Seguiu-se uma WikiLeaks de meios de comunicação norte-americanos, como o The New York Times, que adotou as inovações pioneiras do WikiLeaks, incluindo o fornecimento de canais seguros para os denunciantes vazarem documentos. "Julian era uma superestrela", disse Stella. "Ele veio de fora da rede dos 'velhinhos'. Ele falou sobre como essas revelações devem levar à reforma e como o vídeo do Assassinato Colateral revela que isso é um crime de guerra."

Julian ficou indignado quando viu as pesadas redações das informações que expôs em jornais como o The Guardian. Ele criticou essas publicações por se autocensurarem para aplacar seus anunciantes e os poderosos.

Ele expôs essas organizações de notícias, como disse Stella, "por sua própria hipocrisia, por seu próprio jornalismo pobre".

"Acho muito irônico que você tenha toda essa conversa de desinformação, isso é só cobertura para censura", disse Stella.

"Há todas essas novas organizações que são subsidiadas para encontrar desinformação. É apenas um meio de controlar a narrativa. Se toda essa era da desinformação realmente levasse a verdade a sério, então todas essas organizações de desinformação teriam o WikiLeaks como exemplo, certo? O modelo de jornalismo de Julian era o que ele chamava de jornalismo científico. Deve ser verificável. Você pode escrever uma análise de uma notícia, mas você tem que mostrar no que você está baseando-a. Os cabos são o exemplo perfeito disso. Você escreve uma análise de algo que aconteceu e faz referência aos telegramas e ao que mais estiver baseando sua notícia."
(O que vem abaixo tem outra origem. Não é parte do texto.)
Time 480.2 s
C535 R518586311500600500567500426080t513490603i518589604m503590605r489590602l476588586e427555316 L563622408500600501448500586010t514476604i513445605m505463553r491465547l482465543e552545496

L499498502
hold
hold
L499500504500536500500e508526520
"Este era um modelo completamente novo de jornalismo", continuou. "É um [que] jornalistas que se entendiam como porteiros odiavam. Eles não gostaram do modelo do WikiLeaks. O WikiLeaks foi completamente financiado pelos leitores. Seus leitores eram globais e respondiam com entusiasmo. É por isso que PayPal, MasterCard, Visa e Bank of America iniciaram o bloqueio bancário em dezembro de 2010. Isso se tornou um modelo padronizado de censura para desmonetizar, para cortar canais de seus leitores e seus apoiadores. A primeira vez que isso foi feito foi em 2010 contra o WikiLeaks, dois ou três dias após a publicação dos telegramas do Departamento de Estado dos EUA."

Embora a Visa tenha cortado o WikiLeaks, observou Stella, continuou a processar doações para a Ku Klux Klan.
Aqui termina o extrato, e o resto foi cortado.